Possible mechanisms of immunologic injury in acute postreptococcal glumerulonephritis include molecular mimicry in which the
streptococcal antigen elicit circuating antibodies that react with the normal glomerular antigens, in situ complex formation of
antistreptoccocal antibodies with glomerular deposited antigen, and activation of complement by the directly deposited streptococcal
antigen. Over the years, many candidate antigens have been proposed to play a role in the disease. At present, the most promising
candidates are the streptococcal pyrogenic exotoxin B (SPEB), a cationic cysteine proteinase that is generated by the proteolysis of a
zymogen receptor and the nephritis-associated plasmin receptor (NAPlr). These two antigents are known to have biochemical affinity
for plasmin and bind as complexes, and subsequently activate the alternative complement pathway. In renal biopsy of patient with
postrepotococcal glumerulonephritis, there are hypercellularity of mesangial and endothelial cells, glomerular infiltrates of
polymorphonuclear leukocytes, granular subendothelial deposits of IgG, IgM, C 3, C4 and C5-9, and subepithelial deposits that appear as
humps. Inside these subepithelial humps, the nephritogenic SPEB can be demonstrated.
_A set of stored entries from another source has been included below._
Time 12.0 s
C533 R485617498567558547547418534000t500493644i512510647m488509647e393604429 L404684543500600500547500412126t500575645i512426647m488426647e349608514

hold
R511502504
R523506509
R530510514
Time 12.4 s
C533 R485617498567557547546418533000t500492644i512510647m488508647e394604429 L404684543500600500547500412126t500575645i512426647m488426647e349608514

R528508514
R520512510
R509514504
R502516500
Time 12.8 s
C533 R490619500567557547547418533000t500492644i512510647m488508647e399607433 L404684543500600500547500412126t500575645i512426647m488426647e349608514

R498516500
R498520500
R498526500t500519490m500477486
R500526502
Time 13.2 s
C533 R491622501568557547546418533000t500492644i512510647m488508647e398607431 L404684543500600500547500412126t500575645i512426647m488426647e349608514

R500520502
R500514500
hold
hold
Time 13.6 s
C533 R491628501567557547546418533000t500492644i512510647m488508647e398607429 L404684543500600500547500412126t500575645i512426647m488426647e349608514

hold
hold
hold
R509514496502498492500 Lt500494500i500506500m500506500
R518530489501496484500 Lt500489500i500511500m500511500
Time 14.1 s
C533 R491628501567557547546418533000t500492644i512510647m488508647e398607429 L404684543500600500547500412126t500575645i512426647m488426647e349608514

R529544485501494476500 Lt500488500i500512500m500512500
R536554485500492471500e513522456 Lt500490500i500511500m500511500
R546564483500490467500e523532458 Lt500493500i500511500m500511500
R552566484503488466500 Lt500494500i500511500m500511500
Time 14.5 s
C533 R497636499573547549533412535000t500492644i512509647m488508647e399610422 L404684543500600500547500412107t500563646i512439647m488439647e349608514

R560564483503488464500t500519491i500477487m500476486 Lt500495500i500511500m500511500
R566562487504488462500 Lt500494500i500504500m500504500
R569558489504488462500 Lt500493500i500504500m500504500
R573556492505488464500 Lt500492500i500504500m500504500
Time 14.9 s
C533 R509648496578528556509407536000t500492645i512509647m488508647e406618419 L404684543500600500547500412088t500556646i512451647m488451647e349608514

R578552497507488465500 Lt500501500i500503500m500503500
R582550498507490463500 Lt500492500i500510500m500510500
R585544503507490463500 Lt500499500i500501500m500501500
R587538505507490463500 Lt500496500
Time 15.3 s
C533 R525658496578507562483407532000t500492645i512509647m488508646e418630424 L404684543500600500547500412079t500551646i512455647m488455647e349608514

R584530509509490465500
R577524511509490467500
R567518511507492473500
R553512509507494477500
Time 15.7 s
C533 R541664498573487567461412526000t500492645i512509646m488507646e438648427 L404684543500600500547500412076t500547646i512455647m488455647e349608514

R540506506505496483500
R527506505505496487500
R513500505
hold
The management of APSGN involves treating the acute effect of hypertension and renal insufficiency. A 10-day course of
Penicillin G is the recomended antibiotic but it does not alter the natural history of the disease, it only limits the spread of the
nephritogenic organisms. The standard managment to treat hypertension are sodium restriction, diuresis with the use of furosemide,
and calcium channel antagonists, ACE-inhibitors, or vasodilators.
Among patients with APSGN, >95% goes into complete recovery. It is extremely rare for the disease to recur. Appropriate
management of renal insuffiency, cardiac failure and hypertension avoids patient mortality in the acute stage of the disease.